Use preemptible resources: In addition to the number of nodes and resource specifications, configure the Bid parameter. This allows you to request preemptible instances by setting a maximum bid. Click the
button to select a bidding method:By discount: The maximum price is based on the market price of the resource specification, with discrete options from a 10% to 90% discount, representing the upper limit for bidding. When the maximum bid for the preemptible instance is greater than or equal to the market price and there is sufficient inventory, the instance can be requested.
By price: The maximum bid is within the market price range.
VPC configuration
If you do not configure a VPC, the public network and a public gateway are used. The limited bandwidth of the public gateway results in slowdowns or interruptions during job execution.
Configuring a VPC and selecting the corresponding vSwitch and security group improves network bandwidth, stability, and security. Additionally, the cluster where the job runs can directly access services within this VPC.

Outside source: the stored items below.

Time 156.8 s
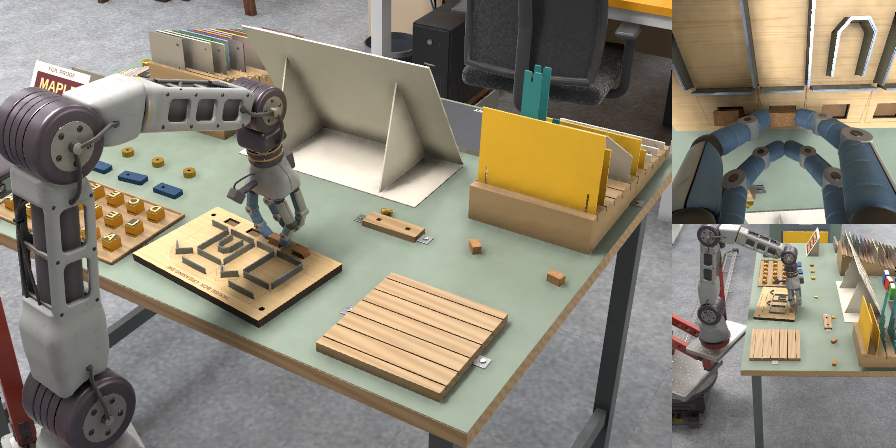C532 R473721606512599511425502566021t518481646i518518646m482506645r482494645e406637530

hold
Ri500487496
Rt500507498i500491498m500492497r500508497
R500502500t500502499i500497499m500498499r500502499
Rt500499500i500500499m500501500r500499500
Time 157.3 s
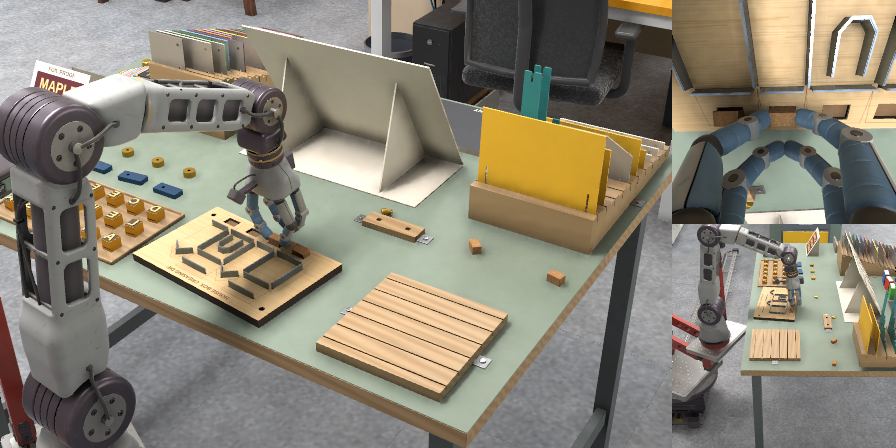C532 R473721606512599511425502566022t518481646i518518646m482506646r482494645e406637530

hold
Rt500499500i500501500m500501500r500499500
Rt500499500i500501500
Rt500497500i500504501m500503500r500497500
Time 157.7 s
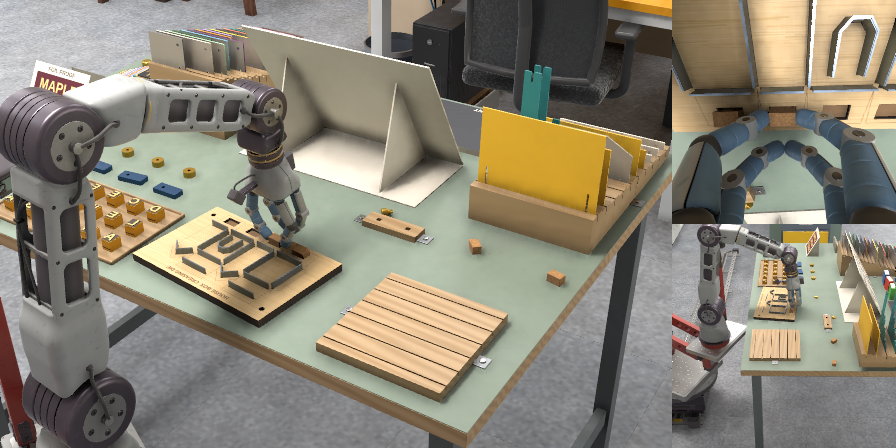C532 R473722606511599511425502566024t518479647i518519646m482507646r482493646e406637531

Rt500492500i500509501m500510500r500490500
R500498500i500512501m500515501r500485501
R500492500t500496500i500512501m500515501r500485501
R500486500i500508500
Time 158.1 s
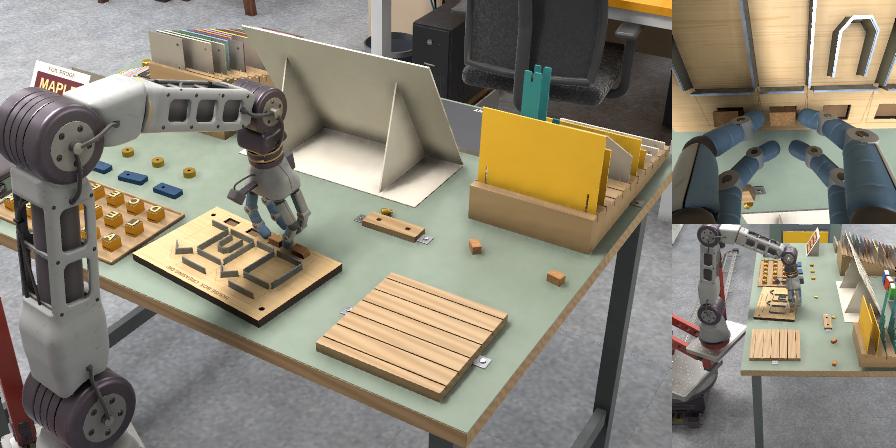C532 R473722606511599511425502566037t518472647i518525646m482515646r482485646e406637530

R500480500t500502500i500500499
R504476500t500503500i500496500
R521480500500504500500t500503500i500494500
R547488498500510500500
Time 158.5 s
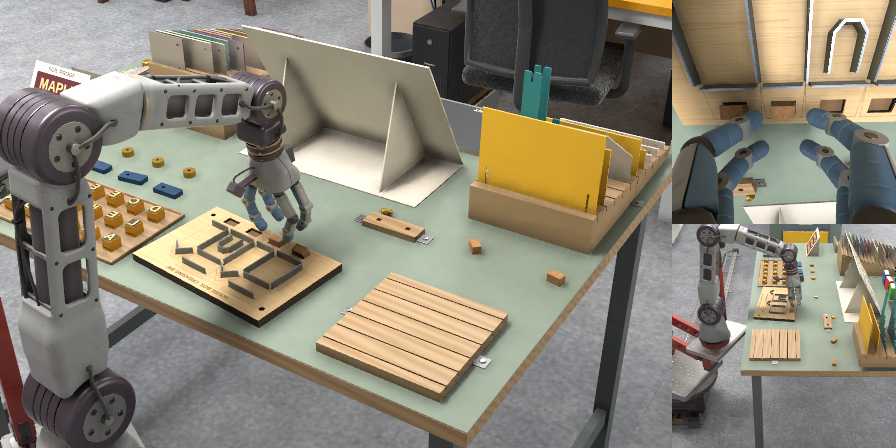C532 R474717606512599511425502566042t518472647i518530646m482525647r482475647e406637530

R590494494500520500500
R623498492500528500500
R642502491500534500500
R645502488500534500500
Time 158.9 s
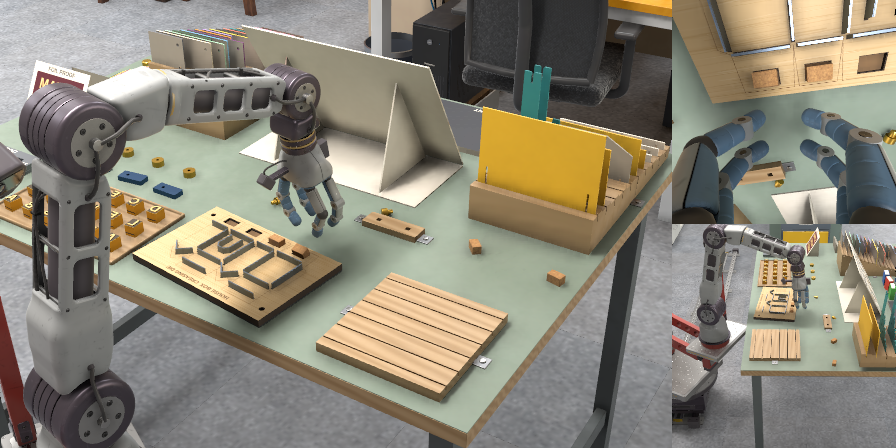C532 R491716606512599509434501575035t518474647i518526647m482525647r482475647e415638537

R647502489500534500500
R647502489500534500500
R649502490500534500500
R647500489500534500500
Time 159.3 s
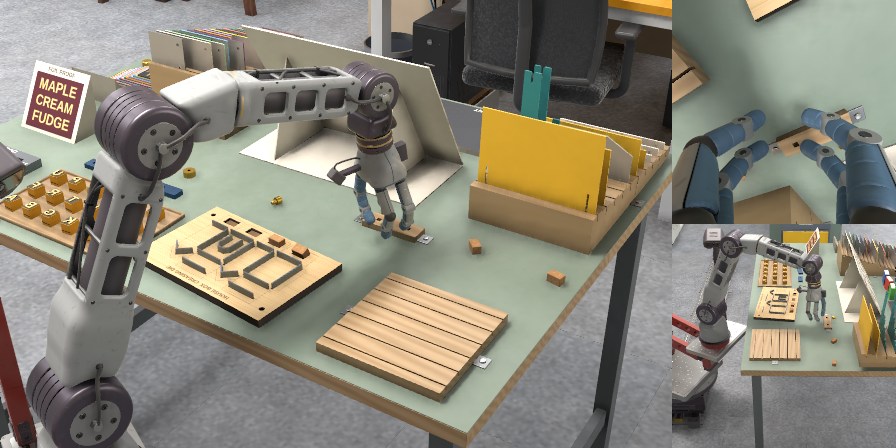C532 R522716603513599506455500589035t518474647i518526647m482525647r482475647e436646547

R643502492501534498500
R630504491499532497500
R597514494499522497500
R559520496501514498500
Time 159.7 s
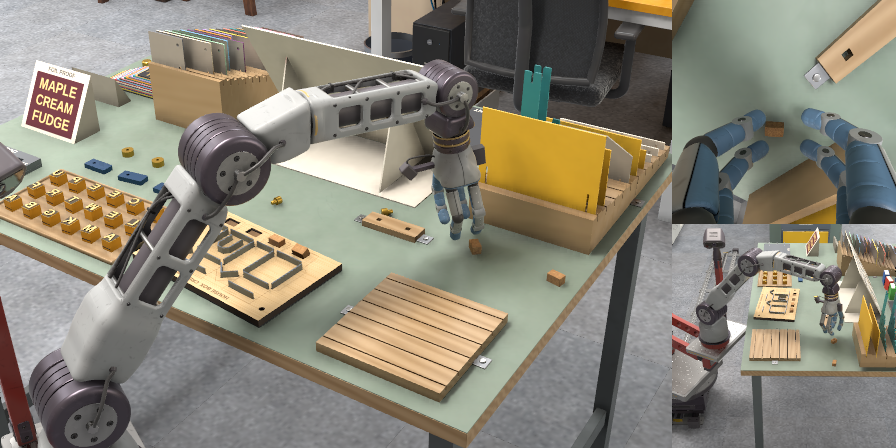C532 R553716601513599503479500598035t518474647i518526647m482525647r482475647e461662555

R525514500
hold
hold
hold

ImportantWhen using a VPC, ensure that the job's resource group, dataset storage (OSS), and code repository are in the same region, and that their respective VPCs can communicate with each other.
When using a CPFS dataset, you must configure a VPC, and the selected VPC must be the same as the one used by CPFS. Otherwise, the submitted DLC training job will fail to mount the dataset and will remain in the
Preparingstate until it times out.When submitting a DLC job with Lingjun AI Computing Service preemptible instances, you must configure a VPC.
Additionally, you can configure a Internet Gateway in one of two ways:
Public Gateway: Its network bandwidth is limited, and the network speed may not meet your needs during high-concurrency access or when downloading large files.
Private Gateway: To address the bandwidth limitations of the public gateway, create an Internet NAT Gateway in the DLC's VPC, bind an Elastic IP (EIP), and configure SNAT entries. For more information, see Improve public network access speed through a private gateway.
Fault tolerance and diagnosis
Parameter
Description
Automatic Fault Tolerance
Turn on the Automatic Fault Tolerance switch and configure the parameters. The system will provide job detection and control capabilities to promptly detect and avoid errors at the job's algorithm layer, thereby improving GPU utilization. For more information, see AIMaster: An elastic and automatic fault tolerance engine.
NoteWhen you enable automatic fault tolerance, the system starts an AIMaster instance that runs alongside the job instance, which consumes computing resources. The AIMaster instance resource usage is as follows:
Resource quota: 1 CPU core and 1 GiB of memory.
Public resources: Uses the ecs.c6.large specification.
Health Check
When you enable Health Check, a comprehensive check is performed on the resources involved in the training. It automatically isolates faulty nodes and triggers automated backend O&M processes, which reduces the likelihood of encountering issues in the early stages of job training and improves the training success rate. For more information, see SanityCheck: Computing power health check.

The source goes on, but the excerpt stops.